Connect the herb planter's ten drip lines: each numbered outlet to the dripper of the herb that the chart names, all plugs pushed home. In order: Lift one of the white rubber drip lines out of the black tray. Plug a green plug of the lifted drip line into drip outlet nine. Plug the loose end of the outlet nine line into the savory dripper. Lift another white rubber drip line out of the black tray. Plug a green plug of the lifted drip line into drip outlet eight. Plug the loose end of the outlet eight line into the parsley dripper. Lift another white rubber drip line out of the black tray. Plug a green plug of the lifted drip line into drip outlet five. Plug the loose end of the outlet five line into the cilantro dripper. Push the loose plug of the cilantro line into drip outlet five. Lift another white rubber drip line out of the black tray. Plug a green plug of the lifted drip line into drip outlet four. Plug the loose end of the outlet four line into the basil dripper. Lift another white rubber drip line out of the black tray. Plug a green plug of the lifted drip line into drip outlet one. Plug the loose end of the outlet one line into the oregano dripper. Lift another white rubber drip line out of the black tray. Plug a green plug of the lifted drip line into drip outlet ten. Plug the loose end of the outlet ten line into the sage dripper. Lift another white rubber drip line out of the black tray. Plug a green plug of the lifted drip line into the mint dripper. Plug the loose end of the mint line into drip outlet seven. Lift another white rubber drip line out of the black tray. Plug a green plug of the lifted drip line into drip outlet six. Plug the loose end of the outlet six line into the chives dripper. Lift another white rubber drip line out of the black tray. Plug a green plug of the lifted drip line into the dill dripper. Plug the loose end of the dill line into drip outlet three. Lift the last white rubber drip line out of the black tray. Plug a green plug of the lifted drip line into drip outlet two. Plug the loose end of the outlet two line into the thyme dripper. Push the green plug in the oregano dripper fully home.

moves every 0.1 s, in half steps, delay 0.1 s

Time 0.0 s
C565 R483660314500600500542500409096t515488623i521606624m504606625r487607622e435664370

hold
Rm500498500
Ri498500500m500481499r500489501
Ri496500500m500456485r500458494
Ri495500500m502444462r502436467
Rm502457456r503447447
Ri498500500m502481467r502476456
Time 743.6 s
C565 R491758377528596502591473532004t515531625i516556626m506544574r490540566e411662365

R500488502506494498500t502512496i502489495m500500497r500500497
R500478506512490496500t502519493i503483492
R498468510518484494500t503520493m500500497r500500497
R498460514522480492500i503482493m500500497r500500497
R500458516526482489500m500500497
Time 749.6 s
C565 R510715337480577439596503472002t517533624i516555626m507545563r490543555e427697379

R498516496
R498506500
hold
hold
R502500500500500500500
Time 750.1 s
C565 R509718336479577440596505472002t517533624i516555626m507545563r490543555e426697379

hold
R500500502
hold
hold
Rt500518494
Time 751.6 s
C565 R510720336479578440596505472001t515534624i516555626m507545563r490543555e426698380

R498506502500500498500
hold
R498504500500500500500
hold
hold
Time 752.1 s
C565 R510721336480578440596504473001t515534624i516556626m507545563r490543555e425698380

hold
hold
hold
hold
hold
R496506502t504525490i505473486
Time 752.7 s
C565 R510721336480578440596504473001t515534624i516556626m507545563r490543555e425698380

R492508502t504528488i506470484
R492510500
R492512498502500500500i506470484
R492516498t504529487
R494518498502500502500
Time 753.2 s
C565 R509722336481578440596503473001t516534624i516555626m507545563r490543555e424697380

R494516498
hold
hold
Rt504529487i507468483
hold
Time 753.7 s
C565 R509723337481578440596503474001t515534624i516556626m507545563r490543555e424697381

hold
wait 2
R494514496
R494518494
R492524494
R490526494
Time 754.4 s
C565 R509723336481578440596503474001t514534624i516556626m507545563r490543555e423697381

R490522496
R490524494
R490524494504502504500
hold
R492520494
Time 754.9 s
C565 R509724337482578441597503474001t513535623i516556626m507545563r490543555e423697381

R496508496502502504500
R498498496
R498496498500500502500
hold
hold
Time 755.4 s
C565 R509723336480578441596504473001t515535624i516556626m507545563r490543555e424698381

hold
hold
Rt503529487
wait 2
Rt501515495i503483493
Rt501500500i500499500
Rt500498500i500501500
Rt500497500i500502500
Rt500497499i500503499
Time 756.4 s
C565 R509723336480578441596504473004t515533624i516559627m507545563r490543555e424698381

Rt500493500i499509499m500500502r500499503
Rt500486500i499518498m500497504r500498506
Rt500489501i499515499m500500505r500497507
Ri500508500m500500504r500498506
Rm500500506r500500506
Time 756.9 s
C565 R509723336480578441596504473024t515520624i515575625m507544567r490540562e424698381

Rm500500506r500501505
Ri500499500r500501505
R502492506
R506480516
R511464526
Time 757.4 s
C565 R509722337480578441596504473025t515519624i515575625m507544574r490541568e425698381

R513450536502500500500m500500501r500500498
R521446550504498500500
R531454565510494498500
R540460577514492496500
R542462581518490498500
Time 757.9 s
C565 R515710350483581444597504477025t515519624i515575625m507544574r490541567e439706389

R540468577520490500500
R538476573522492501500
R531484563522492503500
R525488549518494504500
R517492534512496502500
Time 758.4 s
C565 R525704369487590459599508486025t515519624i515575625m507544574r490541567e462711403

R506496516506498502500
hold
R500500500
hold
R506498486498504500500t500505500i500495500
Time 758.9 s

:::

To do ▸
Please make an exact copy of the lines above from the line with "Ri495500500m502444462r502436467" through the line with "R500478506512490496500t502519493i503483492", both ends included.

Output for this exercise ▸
Ri495500500m502444462r502436467
Rm502457456r503447447
Ri498500500m502481467r502476456
Time 743.6 s
C565 R491758377528596502591473532004t515531625i516556626m506544574r490540566e411662365

R500488502506494498500t502512496i502489495m500500497r500500497
R500478506512490496500t502519493i503483492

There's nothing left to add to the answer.